Einer dieser Momente ist ein Mensch und heißt Mario Barth. Im Oktober tritt der Berliner beim Köln Comedy Festival auf und manifestiert dort, dass er die derzeit erfolgreichste Spaßbacke des Landes ist. Sein Auftritt in der 20.000 Menschen fassenden Kölnarena ist bereits ausverkauft. Weshalb Barths Humor Erfolg hat, obwohl er sich nahezu ausschließlich aus abgelutschten Mann-Frau-Klischees speist, ist allerdings schwerer zu beantworten als die Frage, ob Bin Laden noch lebt.

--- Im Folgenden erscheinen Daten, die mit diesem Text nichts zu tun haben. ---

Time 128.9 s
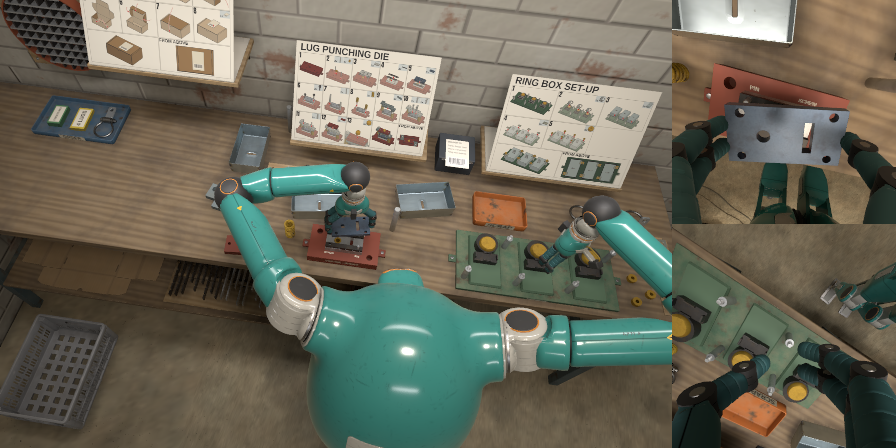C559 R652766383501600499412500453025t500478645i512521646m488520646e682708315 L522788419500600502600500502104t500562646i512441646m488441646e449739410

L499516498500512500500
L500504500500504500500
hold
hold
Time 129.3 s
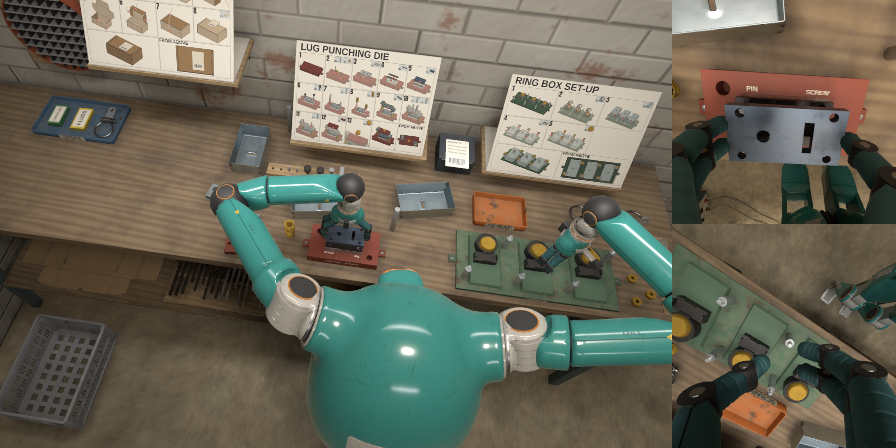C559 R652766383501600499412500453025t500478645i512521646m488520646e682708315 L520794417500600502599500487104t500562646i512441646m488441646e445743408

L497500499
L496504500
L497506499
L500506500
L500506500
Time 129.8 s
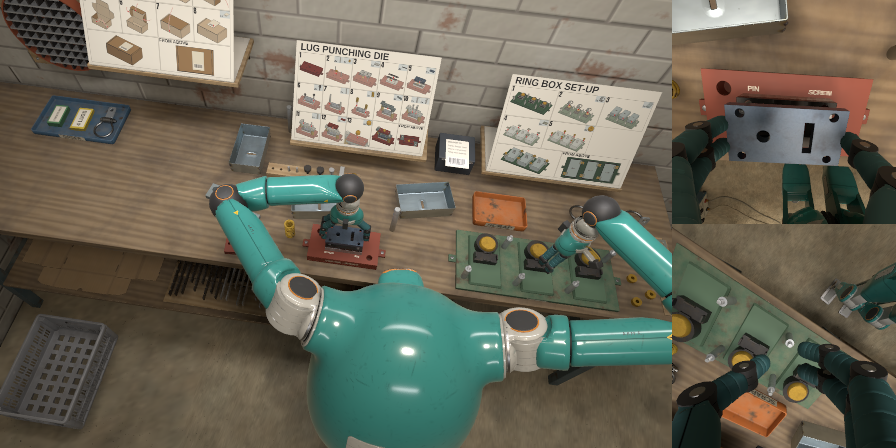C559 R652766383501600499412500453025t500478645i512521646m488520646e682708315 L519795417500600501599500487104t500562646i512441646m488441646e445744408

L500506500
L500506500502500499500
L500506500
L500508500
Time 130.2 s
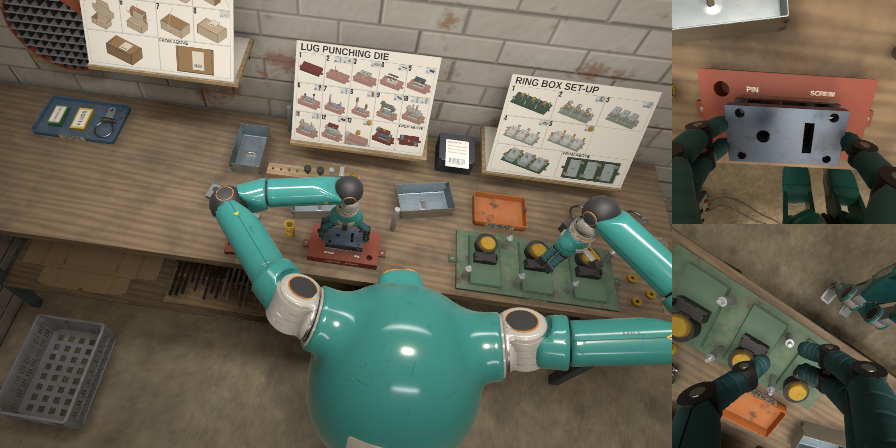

Am Programm des Kölner Comedy Festivals zeigt sich, dass der Ulk so lebendig ist wie nie. Das Gros jener, die 2001 mit der Spaßgesellschaft hätten untergehen müssen, hat überlebt. Michael Mittermeier. Atze Schröder. Helge Schneider. Und andere wiederum sind nach 2001 erst richtig zu Ruhm gelangt. Kurt Krömer. Guido Cantz. Und wie sie alle heißen. Das Bedürfnis, zwischen Terror- und Kriegsmeldungen sich mal wieder scheckig zu lachen, wächst, während die Qualität des Gebotenen stetig sinkt. Natürlich: In Köln beharrt man darauf, auch Literatur (!) im Angebot zu haben, also Wiglaf Droste oder Harry Rowohlt. Das aber sind Nischen, die bei dem RTL-Festival von WDR 5 präsentiert werden. Zugpferde sind die Schriftsteller gewiss nicht.

Aber: Warum plärren? Das Volk will sich kollektiv den Bauch halten und dabei möglichst wenig denken. Mal abschalten. Die Probleme beiseite schieben. Privatsender-Comedy kucken ist deshalb wie exzessiv Saufen: Man lacht ohne wirklichen Grund und irgendwann ist man hohl in der Birne.